Я просмотрел подшивку «Литературной газеты»; все выглядит идиллией. Газета отмечала, что в «Новом мире» напечатан роман Гроссмана «За правое дело», но критики о нем молчали. Они хвалили новый вариант «Молодой гвардии» Фадеева, одобрительно писали о романе Кочетова «Журбины». Газета сокрушалась, что недостаточно учтен «гениальный труд Сталина, произведший переворот в языкознании». Разоблачали «лженауку» кибернетику. Писателей ругали мягко, почти по-отечески. Праздновали юбилеи: Паустовскому и Федину исполнилось шестьдесят лет, Назыму Хикмету и Каверину пятьдесят. Устраивали вечера, подносили папки, обнимали и, разумеется, желали «новых творческих успехов». Вышла книга Винокурова, ее скромно похвалили. В одном из толстых журналов напечатали стихотворение Мартынова, редакцию за это поругали. Под тусклыми, похожими одно на другое стихотворениями пестрели незнакомые имена молодых; теперь я заметил под одним из них подпись Е. Евтушенко. Когда перелистываешь еще не успевшие пожелтеть листы, кажется, что редакция не знала, чем их заполнить. Кончились радищевские дни, отмечали пятидесятилетие со дня смерти Золя, потом столетие со дня рождения Мамина-Сибиряка.
В апреле в Москве состоялось Международное экономическое совещание. Я познакомился с лордом Бойд-Орром, старым английским пацифистом, человеком большой культуры и чистых мыслей. Он мечтал о сотрудничестве двух миров, с восхищением говорил о Ганди, об Эйнштейне.
На совещание приехали, помимо экономистов, несколько крупных предпринимателей и довольно много средних или мелких, надеявшихся на советские заказы. Вспоминаю смешной эпизод. Из секретариата совещания мне позвонили. «Что значит французское сокращение АПТ?».Я не мог расшифровать, ломал себе голову. Потом мне переслали письмо: Апт оказался городом в Провансе, а письмо написал фабрикант охры Шовен. До войны, по словам Шовена, французские фабриканты продавали России ежегодно восемь тысяч тонн охры, и он решил приехать на экономическое совещание с надеждой возобновить экспорт охры. Шовен оказался живым симпатичным южанином, участником французского Движения сторонников мира и неисправимым фантазером. Его принимали а Комитете зашиты мира на Кропоткинской. Он восхищался людьми, но, глядя на облупившийся фасад особняка, повторял: «Вам совершенно необходима охра!…» В Москву он привез образцы промышленности Апта - глазированные фрукты и лавандовую туалетную воду.

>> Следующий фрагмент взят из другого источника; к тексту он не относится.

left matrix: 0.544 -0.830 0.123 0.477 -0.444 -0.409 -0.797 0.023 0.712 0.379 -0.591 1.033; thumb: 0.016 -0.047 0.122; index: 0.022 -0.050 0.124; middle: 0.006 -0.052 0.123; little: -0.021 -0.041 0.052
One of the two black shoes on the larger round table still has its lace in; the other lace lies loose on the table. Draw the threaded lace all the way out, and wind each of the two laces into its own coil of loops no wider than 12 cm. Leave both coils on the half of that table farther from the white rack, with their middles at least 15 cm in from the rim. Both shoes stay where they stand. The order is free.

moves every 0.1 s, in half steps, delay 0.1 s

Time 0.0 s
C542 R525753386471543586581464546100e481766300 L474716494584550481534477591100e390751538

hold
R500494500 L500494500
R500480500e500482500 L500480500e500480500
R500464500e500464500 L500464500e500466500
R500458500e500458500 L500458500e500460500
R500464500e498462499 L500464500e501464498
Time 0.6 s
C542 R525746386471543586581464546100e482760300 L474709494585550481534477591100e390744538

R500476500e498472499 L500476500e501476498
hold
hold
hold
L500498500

Фрукты были вкусными, лаванда чудесно пахла, но ни эти товары, ни охра не соблазнили Министерство внешней торговли. У одного бельгийца купили партию дамских комбинаций, и он ликовал, а Шовен уехал с пустыми руками, но с сердцем, полным любви к нашему народу, писал мне письма, хотел, чтобы советские актеры приняли участие в карнавале Апта,- словом, оставался наивным мечтателем.
Жизнь шла своим ходом. Народ трудился. Строили новые заводы. Учителя учили грамоте малышей, которые теперь стали юношами, работают или учатся, думают, спорят. Подростки читали Толстого, Чехова, Горького. На сцене тысячи театров ежевечерне Гамлет говорил о флейте и лжи, герои Чехова тосковали, а бессмертный Хлестаков врал, не зная передышки. В музеях всегда толпились посетители. Разговаривая с незнакомыми людьми, я видел, как выросло сознание так называемого «среднего человека».